I then attempt to read inputs from the ports. I modify the code to support both reading and writing through /RW that I connect to the Arduino, and connect 5V directly to one of the input pins. That’s when I realize the LEDs are still connected to Port A while I’ve moved to Port B. I fix that and repeat the previous tests, but still nothing.

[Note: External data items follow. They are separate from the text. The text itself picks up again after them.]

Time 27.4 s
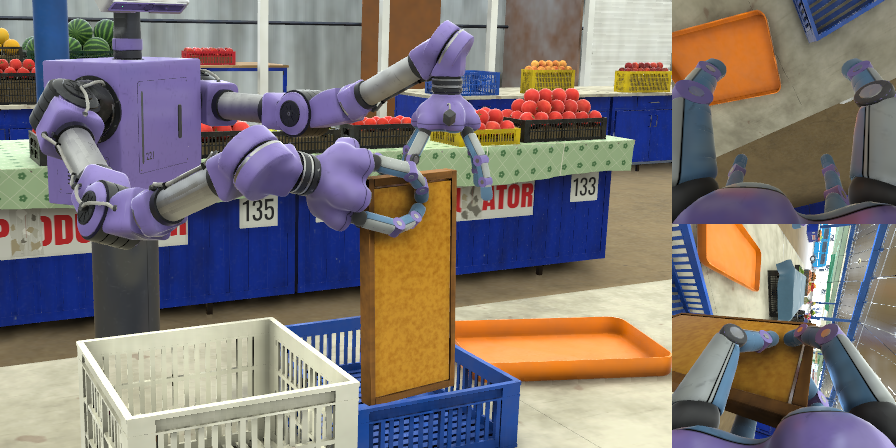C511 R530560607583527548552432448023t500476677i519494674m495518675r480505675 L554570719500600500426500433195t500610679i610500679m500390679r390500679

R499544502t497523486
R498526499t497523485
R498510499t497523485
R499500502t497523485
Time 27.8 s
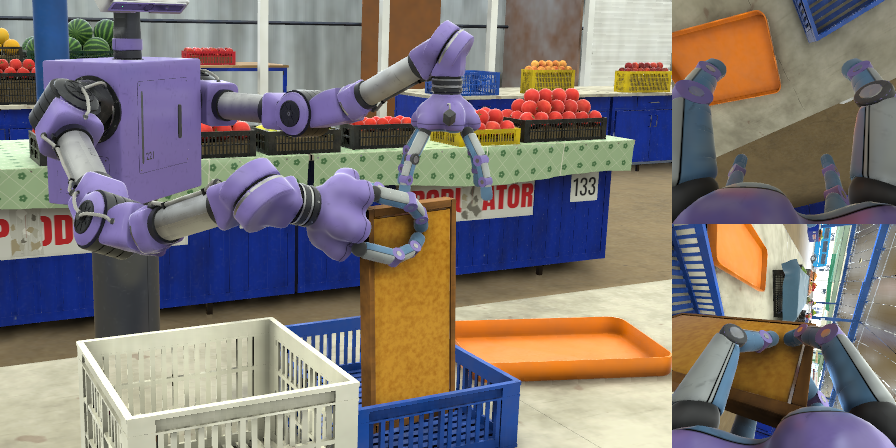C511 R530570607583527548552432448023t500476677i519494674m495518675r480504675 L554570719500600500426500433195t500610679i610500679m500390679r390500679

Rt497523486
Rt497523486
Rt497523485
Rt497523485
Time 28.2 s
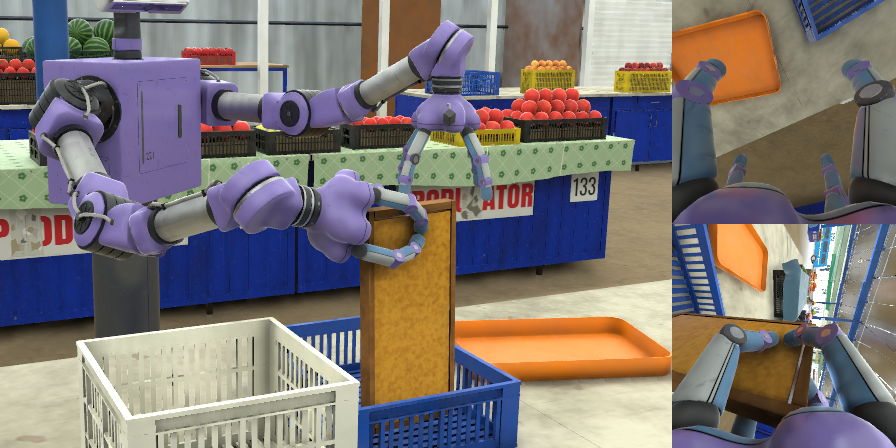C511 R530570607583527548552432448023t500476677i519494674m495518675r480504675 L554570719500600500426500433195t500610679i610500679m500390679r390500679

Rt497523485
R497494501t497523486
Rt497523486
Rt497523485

I perform the input read test and get 0. At this point I’m genuinely perplexed.

The VIA connected directly to the Arduino

Part of the VIA test code

Arduino code is available on GitHub.

What’s Next

I haven’t managed to get the 6522 working, but after rewatching Ben Eater’s video where he uses it, I got the idea of building a latch like the one he demonstrated in this video and trying to interface it with the CPU. It’s an interesting exercise. If it works, it will provide a first CPU-controlled output device, which means I can finally observe results directly and start writing programs that actually do something.